00:32:29.000For hundreds of thousands of years we've lived in tribal groups that wouldn't have known very much about the cultures and customs of other groups.
00:32:35.000For hundreds and thousands of years we've known that members of communities have different ways of identifying that don't fit within narrow biological parameters and it hasn't been cause for Outrage or aggression or condemnation, there's no question that there's prejudice and bigotry across society, but by continually highlighting a particular type of prejudice and bigotry, you once again veil and marginalise a greater set of inequalities that are practised at the economic and class level.
00:33:00.000And rhetoric like Dave Chappelle's, again, offers us the kind of gelignite to reimagine the kind of territories that we live within.
00:33:07.000And also gives us all a degree of interpersonal and social freedom to engage in discussions and conversations with one another in good faith.
00:33:14.000So I would say that comedy and good humour like this is a necessary tool.
00:33:19.000And the censorship of it, and indeed were it not for the financial success of Dave Chappelle and Ricky Gervais and the success of their shows, they would be cancelled and shut down.
00:33:27.000Netflix would cancel it, but they've looked at Oh, people like this stuff.
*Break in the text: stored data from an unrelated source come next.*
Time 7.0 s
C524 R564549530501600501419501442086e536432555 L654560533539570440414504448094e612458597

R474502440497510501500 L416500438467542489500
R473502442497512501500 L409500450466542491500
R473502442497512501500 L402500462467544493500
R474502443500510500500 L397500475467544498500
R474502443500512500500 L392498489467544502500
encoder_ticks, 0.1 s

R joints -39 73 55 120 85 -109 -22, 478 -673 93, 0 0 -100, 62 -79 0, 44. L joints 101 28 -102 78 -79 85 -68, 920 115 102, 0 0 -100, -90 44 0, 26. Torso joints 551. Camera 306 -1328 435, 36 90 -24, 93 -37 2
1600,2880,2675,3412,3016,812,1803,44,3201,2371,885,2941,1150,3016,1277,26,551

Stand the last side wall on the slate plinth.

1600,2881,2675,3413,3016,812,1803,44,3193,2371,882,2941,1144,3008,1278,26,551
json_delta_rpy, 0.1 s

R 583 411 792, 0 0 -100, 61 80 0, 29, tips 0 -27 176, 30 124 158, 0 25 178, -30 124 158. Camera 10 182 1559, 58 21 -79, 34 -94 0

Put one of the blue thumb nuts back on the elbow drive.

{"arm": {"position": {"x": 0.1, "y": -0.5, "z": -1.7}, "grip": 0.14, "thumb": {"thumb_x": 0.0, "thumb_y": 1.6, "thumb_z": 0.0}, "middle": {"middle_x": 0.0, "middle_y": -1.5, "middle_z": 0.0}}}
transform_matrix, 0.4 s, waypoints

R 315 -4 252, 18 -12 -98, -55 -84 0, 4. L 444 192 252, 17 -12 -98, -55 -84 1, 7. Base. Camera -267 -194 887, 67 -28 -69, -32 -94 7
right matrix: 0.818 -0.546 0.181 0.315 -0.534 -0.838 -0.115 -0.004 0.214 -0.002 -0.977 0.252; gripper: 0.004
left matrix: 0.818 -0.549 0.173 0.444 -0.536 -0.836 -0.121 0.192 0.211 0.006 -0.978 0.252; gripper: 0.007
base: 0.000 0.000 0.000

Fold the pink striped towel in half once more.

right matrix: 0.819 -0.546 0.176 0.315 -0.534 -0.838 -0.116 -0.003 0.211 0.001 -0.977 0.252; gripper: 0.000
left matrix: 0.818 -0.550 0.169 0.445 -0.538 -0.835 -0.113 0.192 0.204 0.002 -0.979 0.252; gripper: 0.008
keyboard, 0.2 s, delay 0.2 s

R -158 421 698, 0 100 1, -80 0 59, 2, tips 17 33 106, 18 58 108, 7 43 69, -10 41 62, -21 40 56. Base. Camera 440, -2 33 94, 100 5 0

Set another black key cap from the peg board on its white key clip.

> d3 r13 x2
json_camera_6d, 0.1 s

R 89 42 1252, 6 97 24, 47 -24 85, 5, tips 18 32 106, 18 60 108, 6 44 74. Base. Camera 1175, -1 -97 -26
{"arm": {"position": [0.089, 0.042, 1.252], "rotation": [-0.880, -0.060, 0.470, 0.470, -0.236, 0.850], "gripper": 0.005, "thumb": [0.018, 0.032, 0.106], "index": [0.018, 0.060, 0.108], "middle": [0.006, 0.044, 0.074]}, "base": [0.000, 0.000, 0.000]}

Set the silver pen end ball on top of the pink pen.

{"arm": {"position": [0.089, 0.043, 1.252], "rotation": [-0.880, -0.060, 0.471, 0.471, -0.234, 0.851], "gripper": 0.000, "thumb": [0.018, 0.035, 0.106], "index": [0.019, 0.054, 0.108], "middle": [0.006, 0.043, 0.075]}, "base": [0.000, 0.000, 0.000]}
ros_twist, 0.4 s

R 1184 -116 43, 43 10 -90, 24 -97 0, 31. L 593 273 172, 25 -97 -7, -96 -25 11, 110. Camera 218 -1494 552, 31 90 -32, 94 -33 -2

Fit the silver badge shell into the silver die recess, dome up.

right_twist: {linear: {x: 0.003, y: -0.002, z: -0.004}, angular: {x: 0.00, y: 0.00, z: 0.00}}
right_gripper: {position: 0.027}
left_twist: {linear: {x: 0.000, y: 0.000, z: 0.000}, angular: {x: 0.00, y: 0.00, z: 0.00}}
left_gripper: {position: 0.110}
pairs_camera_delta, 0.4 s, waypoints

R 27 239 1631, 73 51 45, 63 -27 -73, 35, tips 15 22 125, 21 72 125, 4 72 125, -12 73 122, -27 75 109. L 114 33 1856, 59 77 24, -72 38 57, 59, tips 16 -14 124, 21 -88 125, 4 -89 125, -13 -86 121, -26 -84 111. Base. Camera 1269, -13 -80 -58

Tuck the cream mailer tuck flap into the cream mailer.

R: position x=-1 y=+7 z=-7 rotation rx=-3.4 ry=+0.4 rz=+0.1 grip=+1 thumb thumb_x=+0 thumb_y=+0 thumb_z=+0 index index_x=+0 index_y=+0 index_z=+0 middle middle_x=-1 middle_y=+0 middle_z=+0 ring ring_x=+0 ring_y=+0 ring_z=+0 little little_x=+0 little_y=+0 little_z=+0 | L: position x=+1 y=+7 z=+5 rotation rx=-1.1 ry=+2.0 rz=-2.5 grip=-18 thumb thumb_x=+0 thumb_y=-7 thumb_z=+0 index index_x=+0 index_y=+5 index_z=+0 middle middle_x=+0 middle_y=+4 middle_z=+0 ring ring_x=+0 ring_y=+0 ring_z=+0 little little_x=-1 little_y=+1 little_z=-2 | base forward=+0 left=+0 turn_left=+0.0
00:33:30.000You know, when you get Dave Chappelle on Rotten Tomatoes, 3% critic score, 97% audience score, they start to notice in the end, oh, OK, we're going to have to let this pass.
00:33:39.000We're going to have to let this succeed.
00:33:41.000And what we're getting now is a culture that's fracturing all over the place.
00:33:48.000There are new independent media forces, whether it's Oliver Antony or Sound of Freedom.
00:33:52.000It's clear That new markets are appearing, and beyond markets, because I don't think it is just economics, and I hope it gets beyond economics, because what needs to be served is complexity and nuance itself.
00:34:02.000The fact that we can live alongside one another if people are Republican or Conservative or Liberal or Progressive or Leftist, it doesn't actually matter that much, particularly not once you recognise this key idea.
00:34:17.000To aggregate power centrally to the degree where whole nations are being subjugated by globalist ideology.
00:34:24.000I think that the culture war is utilised in order to generate conflict and division to distract us from issues that are more significant.
00:34:32.000And when I say more significant, I don't mean that identity issues or the struggles of oppressed people across the world are not important.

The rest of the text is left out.